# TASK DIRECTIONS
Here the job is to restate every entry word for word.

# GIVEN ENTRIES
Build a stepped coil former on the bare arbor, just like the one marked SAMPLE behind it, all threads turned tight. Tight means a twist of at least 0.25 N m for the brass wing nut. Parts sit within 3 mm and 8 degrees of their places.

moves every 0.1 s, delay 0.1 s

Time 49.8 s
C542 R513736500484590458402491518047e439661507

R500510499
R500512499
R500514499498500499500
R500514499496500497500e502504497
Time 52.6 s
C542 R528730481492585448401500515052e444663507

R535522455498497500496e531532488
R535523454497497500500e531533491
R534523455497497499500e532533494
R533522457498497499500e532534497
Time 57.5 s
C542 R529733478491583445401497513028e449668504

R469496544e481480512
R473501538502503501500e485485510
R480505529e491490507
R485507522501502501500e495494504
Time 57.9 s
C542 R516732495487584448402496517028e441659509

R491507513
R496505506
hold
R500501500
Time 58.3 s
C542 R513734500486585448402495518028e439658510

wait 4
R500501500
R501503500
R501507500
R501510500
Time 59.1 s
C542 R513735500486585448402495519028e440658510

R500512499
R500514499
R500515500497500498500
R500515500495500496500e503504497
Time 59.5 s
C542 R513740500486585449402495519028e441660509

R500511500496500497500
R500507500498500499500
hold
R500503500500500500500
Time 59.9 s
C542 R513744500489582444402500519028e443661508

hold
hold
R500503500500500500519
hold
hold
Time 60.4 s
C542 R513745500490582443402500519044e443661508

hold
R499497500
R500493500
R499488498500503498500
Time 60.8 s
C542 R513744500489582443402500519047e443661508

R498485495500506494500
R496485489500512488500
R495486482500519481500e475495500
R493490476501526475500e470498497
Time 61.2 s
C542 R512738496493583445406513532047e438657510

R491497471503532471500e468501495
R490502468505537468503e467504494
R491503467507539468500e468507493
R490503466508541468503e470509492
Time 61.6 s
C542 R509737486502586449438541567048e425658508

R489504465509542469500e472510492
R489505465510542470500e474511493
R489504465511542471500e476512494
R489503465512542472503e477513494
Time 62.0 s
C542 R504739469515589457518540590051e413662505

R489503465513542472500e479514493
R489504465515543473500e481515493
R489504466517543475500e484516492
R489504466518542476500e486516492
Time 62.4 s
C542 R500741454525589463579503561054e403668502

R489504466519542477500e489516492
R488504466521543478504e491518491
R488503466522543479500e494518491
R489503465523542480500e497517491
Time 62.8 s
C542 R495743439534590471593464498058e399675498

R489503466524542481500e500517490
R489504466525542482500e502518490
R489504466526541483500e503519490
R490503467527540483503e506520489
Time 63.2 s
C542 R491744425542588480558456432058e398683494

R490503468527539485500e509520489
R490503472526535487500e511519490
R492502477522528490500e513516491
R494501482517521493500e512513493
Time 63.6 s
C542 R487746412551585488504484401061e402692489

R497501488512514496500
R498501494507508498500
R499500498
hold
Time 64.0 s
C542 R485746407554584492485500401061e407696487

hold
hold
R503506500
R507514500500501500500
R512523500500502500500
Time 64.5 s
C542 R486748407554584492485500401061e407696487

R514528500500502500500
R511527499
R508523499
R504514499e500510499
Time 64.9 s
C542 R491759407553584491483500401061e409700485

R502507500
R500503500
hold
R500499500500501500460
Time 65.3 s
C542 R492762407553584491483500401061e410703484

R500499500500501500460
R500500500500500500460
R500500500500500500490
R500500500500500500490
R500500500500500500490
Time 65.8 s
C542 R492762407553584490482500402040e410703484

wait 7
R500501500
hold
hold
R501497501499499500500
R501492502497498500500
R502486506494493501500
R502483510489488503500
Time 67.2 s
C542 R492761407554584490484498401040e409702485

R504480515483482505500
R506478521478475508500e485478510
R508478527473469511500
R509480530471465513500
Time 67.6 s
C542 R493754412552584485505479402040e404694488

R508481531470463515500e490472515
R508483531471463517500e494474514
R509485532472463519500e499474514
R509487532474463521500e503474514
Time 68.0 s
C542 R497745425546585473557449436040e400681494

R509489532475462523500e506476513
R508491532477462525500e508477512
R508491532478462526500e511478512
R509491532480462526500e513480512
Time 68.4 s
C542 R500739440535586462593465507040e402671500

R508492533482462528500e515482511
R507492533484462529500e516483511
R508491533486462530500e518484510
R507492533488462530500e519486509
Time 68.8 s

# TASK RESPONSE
Build a stepped coil former on the bare arbor, just like the one marked SAMPLE behind it, all threads turned tight. Tight means a twist of at least 0.25 N m for the brass wing nut. Parts sit within 3 mm and 8 degrees of their places.

moves every 0.1 s, delay 0.1 s

Time 49.8 s
C542 R513736500484590458402491518047e439661507

R500510499
R500512499
R500514499498500499500
R500514499496500497500e502504497
Time 52.6 s
C542 R528730481492585448401500515052e444663507

R535522455498497500496e531532488
R535523454497497500500e531533491
R534523455497497499500e532533494
R533522457498497499500e532534497
Time 57.5 s
C542 R529733478491583445401497513028e449668504

R469496544e481480512
R473501538502503501500e485485510
R480505529e491490507
R485507522501502501500e495494504
Time 57.9 s
C542 R516732495487584448402496517028e441659509

R491507513
R496505506
hold
R500501500
Time 58.3 s
C542 R513734500486585448402495518028e439658510

wait 4
R500501500
R501503500
R501507500
R501510500
Time 59.1 s
C542 R513735500486585448402495519028e440658510

R500512499
R500514499
R500515500497500498500
R500515500495500496500e503504497
Time 59.5 s
C542 R513740500486585449402495519028e441660509

R500511500496500497500
R500507500498500499500
hold
R500503500500500500500
Time 59.9 s
C542 R513744500489582444402500519028e443661508

hold
hold
R500503500500500500519
hold
hold
Time 60.4 s
C542 R513745500490582443402500519044e443661508

hold
R499497500
R500493500
R499488498500503498500
Time 60.8 s
C542 R513744500489582443402500519047e443661508

R498485495500506494500
R496485489500512488500
R495486482500519481500e475495500
R493490476501526475500e470498497
Time 61.2 s
C542 R512738496493583445406513532047e438657510

R491497471503532471500e468501495
R490502468505537468503e467504494
R491503467507539468500e468507493
R490503466508541468503e470509492
Time 61.6 s
C542 R509737486502586449438541567048e425658508

R489504465509542469500e472510492
R489505465510542470500e474511493
R489504465511542471500e476512494
R489503465512542472503e477513494
Time 62.0 s
C542 R504739469515589457518540590051e413662505

R489503465513542472500e479514493
R489504465515543473500e481515493
R489504466517543475500e484516492
R489504466518542476500e486516492
Time 62.4 s
C542 R500741454525589463579503561054e403668502

R489504466519542477500e489516492
R488504466521543478504e491518491
R488503466522543479500e494518491
R489503465523542480500e497517491
Time 62.8 s
C542 R495743439534590471593464498058e399675498

R489503466524542481500e500517490
R489504466525542482500e502518490
R489504466526541483500e503519490
R490503467527540483503e506520489
Time 63.2 s
C542 R491744425542588480558456432058e398683494

R490503468527539485500e509520489
R490503472526535487500e511519490
R492502477522528490500e513516491
R494501482517521493500e512513493
Time 63.6 s
C542 R487746412551585488504484401061e402692489

R497501488512514496500
R498501494507508498500
R499500498
hold
Time 64.0 s
C542 R485746407554584492485500401061e407696487

hold
hold
R503506500
R507514500500501500500
R512523500500502500500
Time 64.5 s
C542 R486748407554584492485500401061e407696487

R514528500500502500500
R511527499
R508523499
R504514499e500510499
Time 64.9 s
C542 R491759407553584491483500401061e409700485

R502507500
R500503500
hold
R500499500500501500460
Time 65.3 s
C542 R492762407553584491483500401061e410703484

R500499500500501500460
R500500500500500500460
R500500500500500500490
R500500500500500500490
R500500500500500500490
Time 65.8 s
C542 R492762407553584490482500402040e410703484

wait 7
R500501500
hold
hold
R501497501499499500500
R501492502497498500500
R502486506494493501500
R502483510489488503500
Time 67.2 s
C542 R492761407554584490484498401040e409702485

R504480515483482505500
R506478521478475508500e485478510
R508478527473469511500
R509480530471465513500
Time 67.6 s
C542 R493754412552584485505479402040e404694488

R508481531470463515500e490472515
R508483531471463517500e494474514
R509485532472463519500e499474514
R509487532474463521500e503474514
Time 68.0 s
C542 R497745425546585473557449436040e400681494

R509489532475462523500e506476513
R508491532477462525500e508477512
R508491532478462526500e511478512
R509491532480462526500e513480512
Time 68.4 s
C542 R500739440535586462593465507040e402671500

R508492533482462528500e515482511
R507492533484462529500e516483511
R508491533486462530500e518484510
R507492533488462530500e519486509
Time 68.8 s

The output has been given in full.